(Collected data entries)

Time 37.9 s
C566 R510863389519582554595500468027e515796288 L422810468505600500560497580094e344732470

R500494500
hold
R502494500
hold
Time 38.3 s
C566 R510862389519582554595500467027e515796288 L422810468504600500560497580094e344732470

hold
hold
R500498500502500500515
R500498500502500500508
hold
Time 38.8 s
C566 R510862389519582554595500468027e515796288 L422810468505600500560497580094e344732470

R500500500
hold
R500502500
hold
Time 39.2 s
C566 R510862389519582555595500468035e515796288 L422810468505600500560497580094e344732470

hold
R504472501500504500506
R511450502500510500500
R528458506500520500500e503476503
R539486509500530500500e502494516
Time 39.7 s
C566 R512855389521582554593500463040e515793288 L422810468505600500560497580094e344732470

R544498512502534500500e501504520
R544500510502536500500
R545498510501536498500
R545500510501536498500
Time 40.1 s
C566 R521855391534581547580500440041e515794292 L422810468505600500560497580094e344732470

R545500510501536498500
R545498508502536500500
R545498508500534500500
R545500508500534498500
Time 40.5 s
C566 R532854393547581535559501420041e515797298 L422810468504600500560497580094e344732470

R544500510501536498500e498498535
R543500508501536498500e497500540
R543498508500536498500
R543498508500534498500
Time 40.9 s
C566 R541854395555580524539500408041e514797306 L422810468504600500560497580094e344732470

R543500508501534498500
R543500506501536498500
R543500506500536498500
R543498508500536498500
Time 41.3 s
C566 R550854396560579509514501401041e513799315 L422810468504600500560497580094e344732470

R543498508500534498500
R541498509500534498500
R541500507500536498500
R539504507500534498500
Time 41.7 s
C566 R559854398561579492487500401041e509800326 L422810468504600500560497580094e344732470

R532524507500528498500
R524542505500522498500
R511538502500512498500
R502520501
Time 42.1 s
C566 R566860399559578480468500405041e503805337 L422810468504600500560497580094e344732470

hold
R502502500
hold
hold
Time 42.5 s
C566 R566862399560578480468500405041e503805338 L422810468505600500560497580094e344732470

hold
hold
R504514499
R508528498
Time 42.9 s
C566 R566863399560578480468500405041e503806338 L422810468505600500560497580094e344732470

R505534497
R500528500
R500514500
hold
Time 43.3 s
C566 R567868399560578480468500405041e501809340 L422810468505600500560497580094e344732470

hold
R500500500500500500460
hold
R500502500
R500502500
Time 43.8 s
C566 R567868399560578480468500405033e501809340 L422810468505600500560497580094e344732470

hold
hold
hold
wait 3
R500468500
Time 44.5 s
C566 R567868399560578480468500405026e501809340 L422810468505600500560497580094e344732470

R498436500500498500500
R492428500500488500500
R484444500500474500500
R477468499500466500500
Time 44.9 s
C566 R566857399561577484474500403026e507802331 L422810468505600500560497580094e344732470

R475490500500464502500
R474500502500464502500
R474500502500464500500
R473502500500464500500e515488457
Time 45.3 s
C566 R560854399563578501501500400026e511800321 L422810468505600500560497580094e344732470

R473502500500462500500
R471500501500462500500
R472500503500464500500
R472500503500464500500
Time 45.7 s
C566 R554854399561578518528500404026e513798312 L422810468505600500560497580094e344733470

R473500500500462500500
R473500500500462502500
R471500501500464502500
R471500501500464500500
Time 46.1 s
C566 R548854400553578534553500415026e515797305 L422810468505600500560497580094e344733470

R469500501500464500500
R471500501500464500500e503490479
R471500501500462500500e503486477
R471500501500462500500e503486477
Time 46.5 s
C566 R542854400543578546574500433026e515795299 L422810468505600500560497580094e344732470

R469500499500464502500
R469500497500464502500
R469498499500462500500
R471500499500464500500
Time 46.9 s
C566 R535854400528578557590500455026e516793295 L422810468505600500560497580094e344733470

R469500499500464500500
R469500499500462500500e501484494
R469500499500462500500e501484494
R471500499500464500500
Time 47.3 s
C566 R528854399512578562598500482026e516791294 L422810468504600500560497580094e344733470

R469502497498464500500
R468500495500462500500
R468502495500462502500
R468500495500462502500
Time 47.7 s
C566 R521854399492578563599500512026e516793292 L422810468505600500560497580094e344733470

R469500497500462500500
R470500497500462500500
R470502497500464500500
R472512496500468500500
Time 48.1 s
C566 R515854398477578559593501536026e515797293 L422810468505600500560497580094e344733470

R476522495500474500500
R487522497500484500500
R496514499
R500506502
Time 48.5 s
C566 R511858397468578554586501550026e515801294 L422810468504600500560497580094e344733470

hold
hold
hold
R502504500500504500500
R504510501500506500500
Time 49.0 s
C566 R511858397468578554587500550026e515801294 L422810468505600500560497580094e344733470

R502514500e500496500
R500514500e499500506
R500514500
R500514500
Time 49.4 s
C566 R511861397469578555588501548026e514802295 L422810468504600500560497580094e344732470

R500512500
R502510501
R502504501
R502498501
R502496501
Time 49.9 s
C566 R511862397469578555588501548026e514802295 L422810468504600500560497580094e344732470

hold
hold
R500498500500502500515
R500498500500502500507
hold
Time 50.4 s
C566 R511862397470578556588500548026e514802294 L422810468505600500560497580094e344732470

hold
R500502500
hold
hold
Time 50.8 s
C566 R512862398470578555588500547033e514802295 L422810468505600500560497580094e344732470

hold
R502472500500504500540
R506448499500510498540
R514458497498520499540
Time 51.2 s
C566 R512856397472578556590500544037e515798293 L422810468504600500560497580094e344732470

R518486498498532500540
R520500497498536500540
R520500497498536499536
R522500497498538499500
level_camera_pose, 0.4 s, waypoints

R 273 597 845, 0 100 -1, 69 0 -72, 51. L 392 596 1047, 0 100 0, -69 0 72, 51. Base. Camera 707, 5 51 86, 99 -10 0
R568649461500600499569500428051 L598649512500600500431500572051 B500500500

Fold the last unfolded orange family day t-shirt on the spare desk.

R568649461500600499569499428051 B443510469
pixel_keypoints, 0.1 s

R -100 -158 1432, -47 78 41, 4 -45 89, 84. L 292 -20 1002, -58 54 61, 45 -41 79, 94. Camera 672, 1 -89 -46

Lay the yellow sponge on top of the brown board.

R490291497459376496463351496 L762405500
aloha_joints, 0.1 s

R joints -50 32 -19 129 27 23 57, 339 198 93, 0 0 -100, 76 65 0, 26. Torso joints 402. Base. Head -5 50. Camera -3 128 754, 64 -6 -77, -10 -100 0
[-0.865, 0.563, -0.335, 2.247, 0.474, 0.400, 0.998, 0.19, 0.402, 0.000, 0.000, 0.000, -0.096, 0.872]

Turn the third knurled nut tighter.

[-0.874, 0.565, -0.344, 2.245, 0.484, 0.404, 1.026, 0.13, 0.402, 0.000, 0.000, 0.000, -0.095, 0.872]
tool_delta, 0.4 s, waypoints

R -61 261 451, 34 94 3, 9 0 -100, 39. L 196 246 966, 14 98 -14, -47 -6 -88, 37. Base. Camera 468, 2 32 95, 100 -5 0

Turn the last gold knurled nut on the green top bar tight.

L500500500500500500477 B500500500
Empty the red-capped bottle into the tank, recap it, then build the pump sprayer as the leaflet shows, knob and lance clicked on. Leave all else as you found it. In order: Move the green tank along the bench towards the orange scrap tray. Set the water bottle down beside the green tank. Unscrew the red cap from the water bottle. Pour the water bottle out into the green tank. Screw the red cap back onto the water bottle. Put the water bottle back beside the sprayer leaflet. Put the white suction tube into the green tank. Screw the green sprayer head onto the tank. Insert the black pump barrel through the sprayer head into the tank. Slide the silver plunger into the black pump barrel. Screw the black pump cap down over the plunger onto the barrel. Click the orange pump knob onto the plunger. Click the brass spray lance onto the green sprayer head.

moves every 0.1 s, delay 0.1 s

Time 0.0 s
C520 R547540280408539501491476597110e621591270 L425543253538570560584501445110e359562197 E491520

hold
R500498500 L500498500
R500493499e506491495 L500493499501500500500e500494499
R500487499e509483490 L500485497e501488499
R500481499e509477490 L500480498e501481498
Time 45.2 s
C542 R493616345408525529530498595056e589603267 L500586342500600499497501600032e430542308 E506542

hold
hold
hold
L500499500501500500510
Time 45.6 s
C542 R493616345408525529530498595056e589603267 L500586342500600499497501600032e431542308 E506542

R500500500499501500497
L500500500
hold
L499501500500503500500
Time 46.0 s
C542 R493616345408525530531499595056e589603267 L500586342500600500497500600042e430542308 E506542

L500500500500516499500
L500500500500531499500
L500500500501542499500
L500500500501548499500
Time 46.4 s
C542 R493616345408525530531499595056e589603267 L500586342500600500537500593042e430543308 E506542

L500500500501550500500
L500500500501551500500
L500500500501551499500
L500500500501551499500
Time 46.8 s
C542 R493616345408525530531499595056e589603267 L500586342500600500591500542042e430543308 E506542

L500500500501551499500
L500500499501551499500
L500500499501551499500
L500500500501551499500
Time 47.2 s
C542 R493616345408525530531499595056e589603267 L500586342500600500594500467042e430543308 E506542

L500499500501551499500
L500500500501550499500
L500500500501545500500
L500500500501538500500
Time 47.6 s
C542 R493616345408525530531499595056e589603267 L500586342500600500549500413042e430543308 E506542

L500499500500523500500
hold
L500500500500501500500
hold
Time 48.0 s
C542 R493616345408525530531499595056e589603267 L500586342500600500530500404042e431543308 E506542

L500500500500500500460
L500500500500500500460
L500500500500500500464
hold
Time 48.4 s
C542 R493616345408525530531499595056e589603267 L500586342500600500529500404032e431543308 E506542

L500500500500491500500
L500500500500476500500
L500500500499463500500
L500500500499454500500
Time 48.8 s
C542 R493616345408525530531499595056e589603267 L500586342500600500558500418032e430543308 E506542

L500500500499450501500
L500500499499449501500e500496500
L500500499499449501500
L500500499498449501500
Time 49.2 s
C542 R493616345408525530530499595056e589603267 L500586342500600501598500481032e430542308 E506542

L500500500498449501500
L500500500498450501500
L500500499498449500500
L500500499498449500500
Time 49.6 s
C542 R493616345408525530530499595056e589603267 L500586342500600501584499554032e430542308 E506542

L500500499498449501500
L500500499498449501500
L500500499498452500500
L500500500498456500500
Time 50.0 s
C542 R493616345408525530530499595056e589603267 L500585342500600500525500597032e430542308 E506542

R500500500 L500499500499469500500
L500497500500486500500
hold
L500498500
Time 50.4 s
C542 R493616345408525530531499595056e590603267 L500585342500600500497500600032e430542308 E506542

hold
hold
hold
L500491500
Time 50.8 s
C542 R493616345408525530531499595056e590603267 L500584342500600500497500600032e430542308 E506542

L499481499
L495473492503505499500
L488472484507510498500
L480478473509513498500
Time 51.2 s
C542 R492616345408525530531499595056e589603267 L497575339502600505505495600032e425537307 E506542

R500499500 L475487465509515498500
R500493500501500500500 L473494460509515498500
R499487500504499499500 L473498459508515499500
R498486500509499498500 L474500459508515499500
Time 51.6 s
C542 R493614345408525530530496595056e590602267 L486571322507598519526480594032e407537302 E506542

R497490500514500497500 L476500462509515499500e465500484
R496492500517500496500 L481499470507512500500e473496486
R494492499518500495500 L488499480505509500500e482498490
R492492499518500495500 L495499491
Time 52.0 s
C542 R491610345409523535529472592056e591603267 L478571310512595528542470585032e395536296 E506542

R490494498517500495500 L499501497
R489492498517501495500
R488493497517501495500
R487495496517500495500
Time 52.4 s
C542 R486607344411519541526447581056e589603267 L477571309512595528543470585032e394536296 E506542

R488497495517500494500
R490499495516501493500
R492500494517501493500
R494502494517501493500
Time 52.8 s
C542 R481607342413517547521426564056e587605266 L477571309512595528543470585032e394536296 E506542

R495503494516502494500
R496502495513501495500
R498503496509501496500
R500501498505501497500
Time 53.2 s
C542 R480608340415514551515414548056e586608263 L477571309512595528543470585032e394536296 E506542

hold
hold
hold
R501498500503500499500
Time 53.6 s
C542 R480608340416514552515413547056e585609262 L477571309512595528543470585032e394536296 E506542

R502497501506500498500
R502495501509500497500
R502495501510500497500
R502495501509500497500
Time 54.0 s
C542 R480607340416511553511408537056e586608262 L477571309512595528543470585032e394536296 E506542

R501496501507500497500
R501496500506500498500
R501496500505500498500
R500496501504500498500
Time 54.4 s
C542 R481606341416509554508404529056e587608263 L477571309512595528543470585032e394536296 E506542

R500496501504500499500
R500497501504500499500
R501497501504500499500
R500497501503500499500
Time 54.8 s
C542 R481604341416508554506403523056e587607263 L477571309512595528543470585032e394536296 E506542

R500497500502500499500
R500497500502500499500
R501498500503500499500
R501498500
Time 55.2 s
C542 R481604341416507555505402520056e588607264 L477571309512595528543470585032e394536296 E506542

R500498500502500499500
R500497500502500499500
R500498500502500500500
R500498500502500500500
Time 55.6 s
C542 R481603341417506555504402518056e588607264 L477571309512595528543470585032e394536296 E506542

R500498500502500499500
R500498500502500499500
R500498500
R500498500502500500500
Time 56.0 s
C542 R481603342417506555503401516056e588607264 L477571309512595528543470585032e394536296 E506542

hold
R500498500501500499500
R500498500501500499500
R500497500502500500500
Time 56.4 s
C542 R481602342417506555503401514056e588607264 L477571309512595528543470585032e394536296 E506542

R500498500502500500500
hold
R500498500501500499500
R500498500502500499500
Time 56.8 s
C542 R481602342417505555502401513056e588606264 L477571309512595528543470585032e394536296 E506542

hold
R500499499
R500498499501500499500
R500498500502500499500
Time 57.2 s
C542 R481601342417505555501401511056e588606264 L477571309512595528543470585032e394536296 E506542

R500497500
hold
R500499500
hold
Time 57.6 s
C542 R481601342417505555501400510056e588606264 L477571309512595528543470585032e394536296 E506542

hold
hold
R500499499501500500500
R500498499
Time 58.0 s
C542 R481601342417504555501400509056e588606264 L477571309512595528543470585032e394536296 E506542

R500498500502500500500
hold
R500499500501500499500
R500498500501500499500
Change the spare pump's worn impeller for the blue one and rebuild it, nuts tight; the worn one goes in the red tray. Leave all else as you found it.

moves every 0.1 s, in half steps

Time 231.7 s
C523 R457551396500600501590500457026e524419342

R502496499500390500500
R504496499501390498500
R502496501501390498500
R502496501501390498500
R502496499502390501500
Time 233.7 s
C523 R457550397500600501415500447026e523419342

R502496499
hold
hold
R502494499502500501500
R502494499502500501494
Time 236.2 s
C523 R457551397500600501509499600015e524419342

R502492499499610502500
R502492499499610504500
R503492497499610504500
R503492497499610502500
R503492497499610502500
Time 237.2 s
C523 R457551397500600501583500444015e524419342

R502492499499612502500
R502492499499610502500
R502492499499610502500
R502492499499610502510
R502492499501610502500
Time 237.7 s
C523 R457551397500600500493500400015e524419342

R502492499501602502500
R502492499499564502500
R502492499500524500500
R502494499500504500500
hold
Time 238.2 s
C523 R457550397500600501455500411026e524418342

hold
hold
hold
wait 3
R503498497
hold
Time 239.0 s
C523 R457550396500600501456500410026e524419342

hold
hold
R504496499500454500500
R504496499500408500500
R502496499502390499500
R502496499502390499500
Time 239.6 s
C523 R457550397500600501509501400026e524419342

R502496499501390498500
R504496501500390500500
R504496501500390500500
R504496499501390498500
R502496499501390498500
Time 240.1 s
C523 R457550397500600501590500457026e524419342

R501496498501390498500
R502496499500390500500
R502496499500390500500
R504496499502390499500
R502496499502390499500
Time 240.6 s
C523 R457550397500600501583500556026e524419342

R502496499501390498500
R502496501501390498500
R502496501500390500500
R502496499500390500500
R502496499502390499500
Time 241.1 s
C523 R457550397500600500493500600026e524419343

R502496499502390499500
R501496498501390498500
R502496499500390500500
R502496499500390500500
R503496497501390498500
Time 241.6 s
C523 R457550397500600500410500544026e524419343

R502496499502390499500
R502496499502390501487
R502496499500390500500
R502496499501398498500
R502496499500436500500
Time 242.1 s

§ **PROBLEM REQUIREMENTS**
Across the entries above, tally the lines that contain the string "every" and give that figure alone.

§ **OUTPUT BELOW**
2